Après avoir appelé ses partisans à se rendre auprès des commissions électorales
" dans toutes les villes du pays ", après avoir dénoncé des résultats sans rapport avec les bordereaux de dépouillement des urnes reçus par ses représentants sur place, le CHP s'est finalement rangé aux conclusions de la Haute Commission électorale.
" Révolution démocratique "La seule ombre au tableau pour l'AKP est sa majorité parlementaire perdue. Il lui faudra désormais compter avec le MHP, un allié difficile.

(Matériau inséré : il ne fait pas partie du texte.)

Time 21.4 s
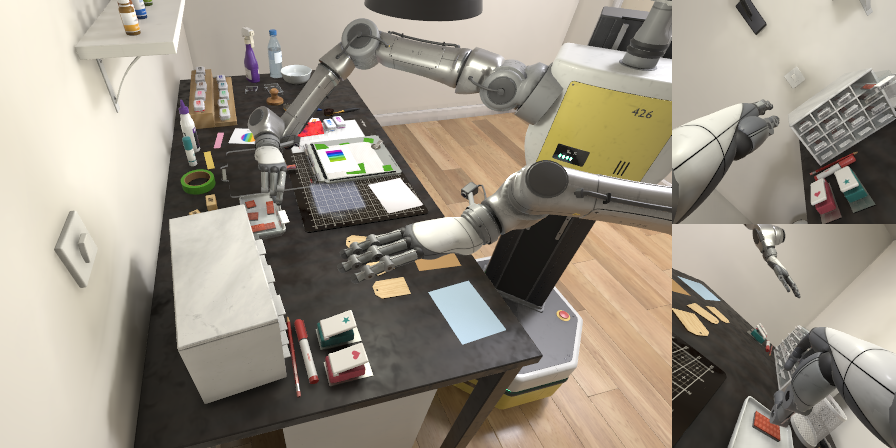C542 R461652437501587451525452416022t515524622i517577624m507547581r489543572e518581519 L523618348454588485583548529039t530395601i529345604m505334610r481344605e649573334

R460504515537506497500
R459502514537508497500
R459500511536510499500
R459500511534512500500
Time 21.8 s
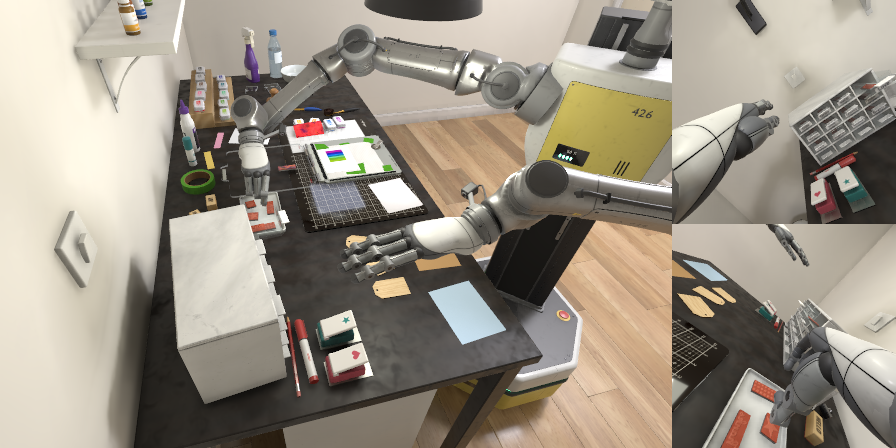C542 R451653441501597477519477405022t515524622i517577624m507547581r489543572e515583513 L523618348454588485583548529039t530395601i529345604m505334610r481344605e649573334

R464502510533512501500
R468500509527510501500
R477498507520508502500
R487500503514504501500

M. Erdogan a reconnu dimanche soir que sa formation n'avait pas
" rempli ses objectifs ".
" Nous allons tâcher de trouver une solution à cela ", a-t-il souligné. Toutefois, la composition du Parlement n'a guère d'importance, son rôle étant dorénavant réduit à celui d'une chambre d'enregistrement.

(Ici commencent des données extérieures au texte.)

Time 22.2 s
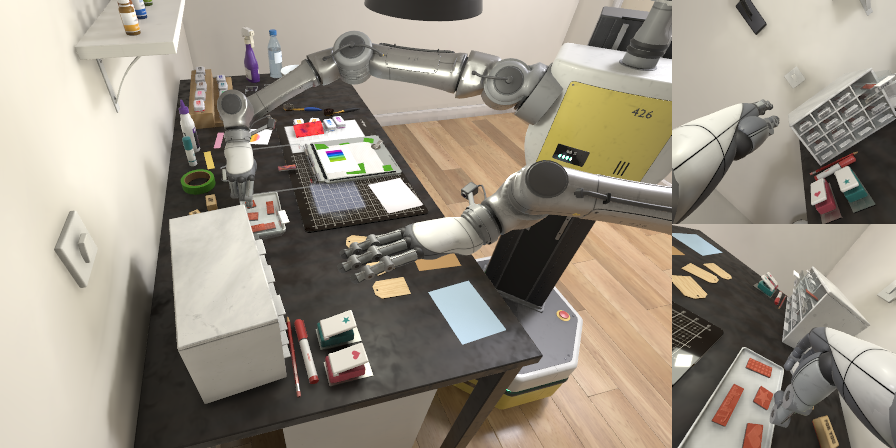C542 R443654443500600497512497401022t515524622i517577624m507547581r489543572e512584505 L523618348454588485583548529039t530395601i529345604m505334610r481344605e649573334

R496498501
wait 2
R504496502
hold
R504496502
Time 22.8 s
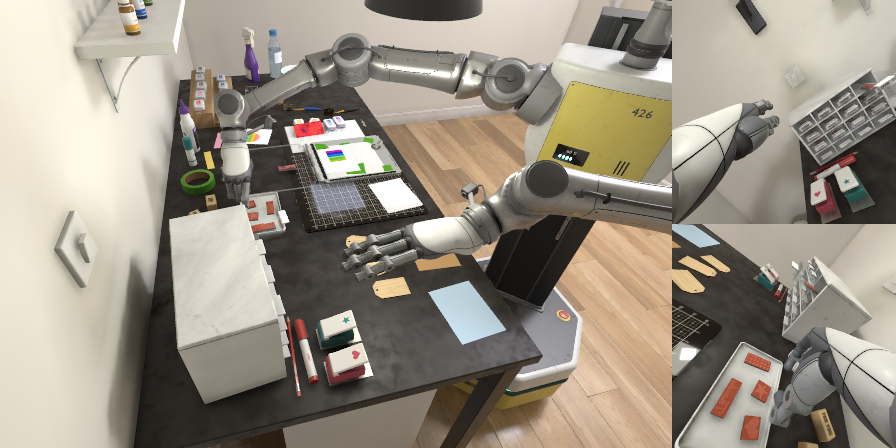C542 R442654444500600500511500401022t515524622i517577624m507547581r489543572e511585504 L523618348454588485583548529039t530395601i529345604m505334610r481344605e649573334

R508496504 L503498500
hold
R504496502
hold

Ce double scrutin marque le basculement de la Turquie vers le système d'" hyperprésidence " voulu par M. Erdogan et approuvé lors d'un référendum remporté de justesse en 2017. Dorénavant, le Parlement ne devra plus approuver la composition du gouvernement, il ne pourra plus questionner les ministres sur le bien-fondé de leur politique.

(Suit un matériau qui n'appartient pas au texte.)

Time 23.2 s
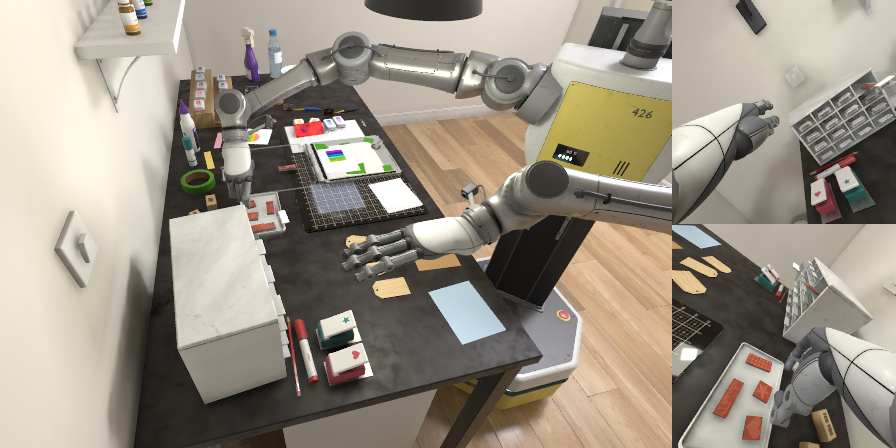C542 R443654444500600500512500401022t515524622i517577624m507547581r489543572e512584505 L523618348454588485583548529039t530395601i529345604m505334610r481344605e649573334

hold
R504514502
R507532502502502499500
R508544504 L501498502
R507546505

Tous les pouvoirs seront concentrés entre les mains du président Erdogan qui pourra gouverner par décrets, décider du budget, déclarer l'état d'urgence. Il nommera le gouvernement, les vice-présidents, les hauts fonctionnaires, la moitié des juges de la Cour constitutionnelle, l'autre moitié étant nommée par le Parlement, lequel reste dominé par sa formation alliée aux nationalistes.
Recep Tayyip Erdogan va donc endosser ses habits de président pour un nouveau mandat de cinq ans. Pas un instant au cours de la journée du 24 juin, l'homme n'a douté de son succès, prédisant
" une révolution démocratique " alors qu'il glissait son bulletin dans l'urne du bureau de vote du quartier de Kisikli, sur la rive asiatique d'Istanbul, où il a sa résidence.
" J'ai opté pour la stabilité "Sa victoire dès le premier tour de la présidentielle contredit toutes les prévisions des instituts de sondage, ruine les espoirs de l'opposition, tranche avec les résultats du référendum d'avril 2017, quand les grandes villes du pays, Istanbul, Ankara, Izmir, s'étaient prononcées contre son projet d'hyperprésidence.
Les résultats du double scrutin de dimanche bousculent les certitudes. Le CHP, dont le candidat, Muharrem Ince, a fait une campagne particulièrement remarquée, est en recul de 7 % par rapport au score qui fut le sien lors des élections législatives de novembre 2015. Deux millions de personnes avaient assisté au meeting de Muharrem Ince, le 21 juin à -Izmir, 52 % des électeurs de la région lui ont donné leurs voix pour la présidentielle. Toutefois, le CHP n'obtient que 42 % des voix au niveau régional dans le cadre des législatives.
Autre énigme, le MHP nationaliste, allié à l'AKP, a recueilli 11 % des voix sans avoir mené campagne. Son score est le même que celui réalisé aux législatives de novembre 2015 alors qu'entre-temps le parti a subi un schisme, quand Meral Aksener, une égérie de la droite nationaliste, a fait défection pour créer son propre parti (Le Bon Parti) à l'automne 2017, entraînant avec elle une bonne partie de la base.
" J'ai opté pour la stabilité ", explique Ali Bulut, un commerçant du quartier populaire de Yenimahalle à Ankara, qui a donné sa voix au président sortant, convaincu que
" lui seul pourra nous sortir du mauvais pas économique dans lequel nous sommes plongés ". Endetté auprès des banques, ce père de quatre enfants craignait d'avoir tout à perdre en cas de changement. Il croit à la poursuite du miracle économique mené tambour battant par l'AKP au début de son règne tout en s'inquiétant de la récession qui s'annonce. Pour finir, Ali Bulut est, comme beaucoup d'électeurs favorables à M. Erdogan, sensible à l'argument d'une
" Turquie forte ", dont le dirigeant
" a l'aplomb nécessaire pour tenir les ennemis du pays en respect ".